Machrihanish Golf Club has become well known in the last few years, mainly because of its exceptional first hole, which requires the round's opening shot to carry the Atlantic. At 436 yards, it is a tough start, particularly into a breeze.
The par-70 course is set in dunes in the small village of Machrihanish, which is situated on the western side of the remote Kintyre Peninsula. There are also views across to the islands of Jura and Islay.
Machrihanish Golf Club, which stretches out to 6,462 yards from the blue tees, was ranked the No. 39 course outside of the United States by Golf Digest in 2005, and the first hole is often rated as one of the best opening holes in the world. The classic links holes, after No. 1, are the fifth, which is another par 4 with its fairway like an elephant's graveyard, the 10th, a clever dogleg par 5, and the par-3 15th, a one-shotter with real difficulty if the elusive green is missed from the tee.

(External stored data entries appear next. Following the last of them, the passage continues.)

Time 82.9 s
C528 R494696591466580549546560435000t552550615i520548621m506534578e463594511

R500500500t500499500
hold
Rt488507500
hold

The golf club was founded in 1876 as the Kintyre Golf Club. It had 10 holes before the club officially existed, and was quickly expanded to 12. In 1879, Tom Morris was brought in to redesign and expand the golf course to the full 18 holes, including today's first hole. J.H. Taylor made some modifications in 1914, and in the 1940s, Sir Guy Campbell brought the golf course to its current configuration.